As suddenly as the attack had been launched it miraculously ceased. The line opened to allow a single warrior to stride forward with the two boys beside him. Wallarie stopped at the forward edge of the ranks of Kyowarra and turned to Peter. ‘The man who is my enemy has come for you,’ he said. ‘It is not his time to die yet. You will return with him to the white woman who is sister to my brother Tom Duffy, your father.’ He then turned his attention to Gordon who stood trembling beside Peter. ‘He has the spirit of the wild dog. One day he will be as his father was – a killer of black people.’ His voice seemed to come from a place beyond him. ‘You and he will travel together. But the day will come when a choice must be made as to which of you lives. I do not know which of you that will be. But I do know I will come to you again in my lifetime. I will come to you on the wings of an eagle, as old Kondola did when the white men hunted him in our lands. He flew to the sacred place of the Nerambura Dreaming and sang the songs for the others who could not. Go now and remember all that you have been taught.’
Mesmerised by the transformation that had come on Wallarie, Peter stood rooted to the earth, staring into the dark eyes of the warrior. He saw flashes of the Dreaming and for the first time in many years the confusion returned as to who he was. Standing on the grassy plain – so far from the world of Europeans – he saw his other spirit. It was wild and free. As old as the Dreaming itself.

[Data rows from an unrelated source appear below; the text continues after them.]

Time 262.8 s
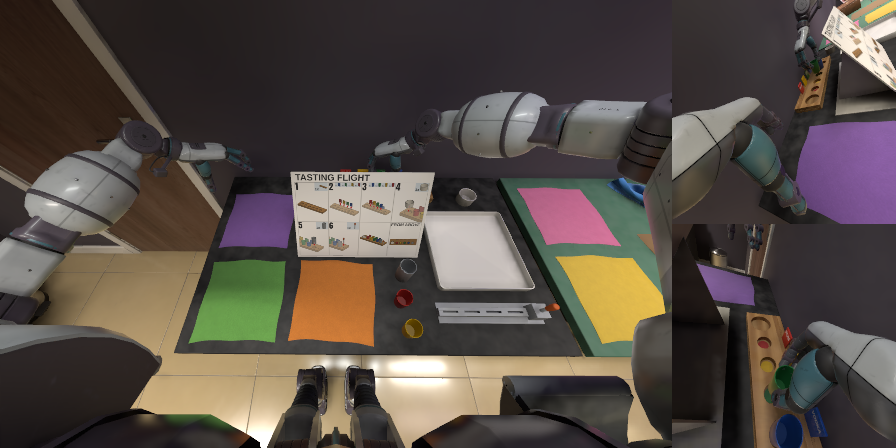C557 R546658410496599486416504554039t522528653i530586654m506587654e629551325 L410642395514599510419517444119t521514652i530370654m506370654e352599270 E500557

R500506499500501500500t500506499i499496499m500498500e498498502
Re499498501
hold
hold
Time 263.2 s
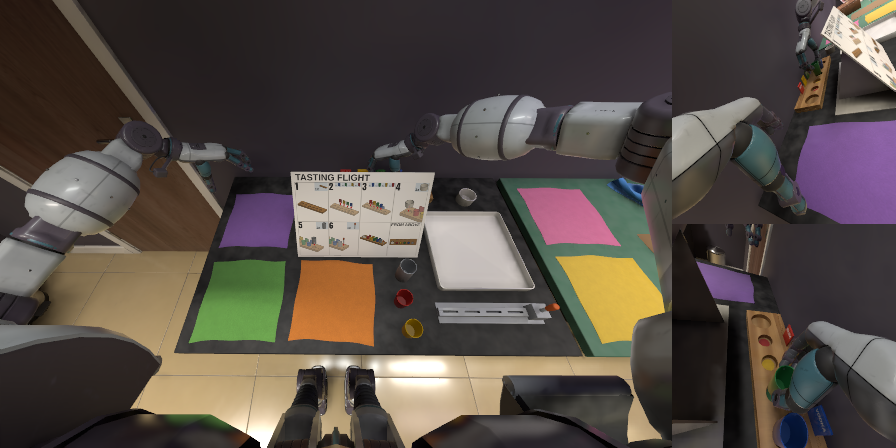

The transformation in Wallarie’s face seemed to dissolve. He was once again the man Peter vaguely recalled in childhood memories, the man who had stood beside his white fat
her on the plains of Burkesland. But now nothing more could be said and Peter walked hesitantly with Gordon towards Henry astride his horse.

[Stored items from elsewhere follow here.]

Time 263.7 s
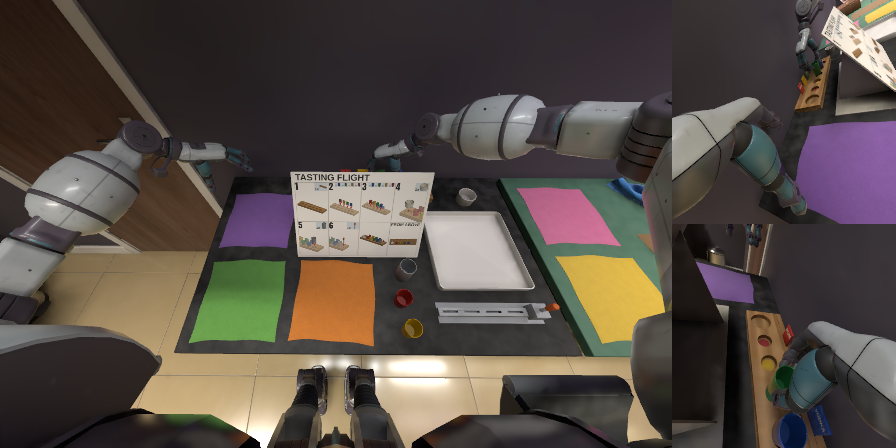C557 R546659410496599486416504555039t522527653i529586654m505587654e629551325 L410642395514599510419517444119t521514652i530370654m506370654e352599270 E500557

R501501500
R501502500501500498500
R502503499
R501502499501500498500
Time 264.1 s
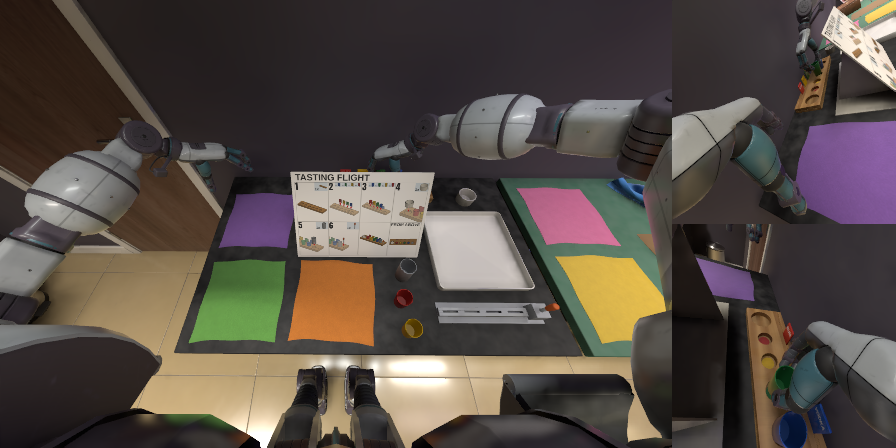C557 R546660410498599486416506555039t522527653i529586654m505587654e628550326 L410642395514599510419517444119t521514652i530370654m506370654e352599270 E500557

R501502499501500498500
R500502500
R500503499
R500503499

Henry could not take his eyes from the tall Nerambura warrior who stood in the front rank of Kyowarra tribesmen. It was as if they were in communication without words being said. Just a mere presence was sufficient to understand each other.
Wallarie had given him back the two boys as a gift. Without his timely intervention Henry knew that he himself would have surely died. And yet the message that came to him from the Nerambura warrior was not of the forgiveness that he so desperately sought for his past wrongdoings. It was a message that only his death would suffice as penance for what he had done. That only his spilt blood could satisfy the spirits of the sacred places of a land where the crow and goanna lived amongst the bleaching bones of a long-dispersed people.
Was it guilt at confronting the last of the Nerambura clan of the Darambal people that caused him to experience the feeling of dread? Henry knew the answer could never come in ways a white man could understand. ‘I will pay the price for my life Wallarie, but spare my son,’ he muttered defiantly. ‘He was born of this land like you.’
The boys reached Henry’s mount and stared up at him somewhat sheepishly. They were no longer young Kyowarra warriors but two schoolboys caught in the act of truancy. Henry sighed as he gazed down at the grubby face of his son who was not only a reflection of himself but also a stranger. A child of the new land and belonging to this new world of harsh places.
For the first time he realised that Gordon would never be a part of a land he still occasionally yearned for as ‘home’. Not for Gordon the neatly terraced green fields of England. It was even possible that his son would never see a field under snow or walk amongst the forests of oak. Strange thoughts for a strange time, Henry told himself. He turned his attention to Peter whose grey eyes were those of his father Tom Duffy. His dark skin that of his mother’s people. Here stood the true native of the new land, he realised with a dawning insight.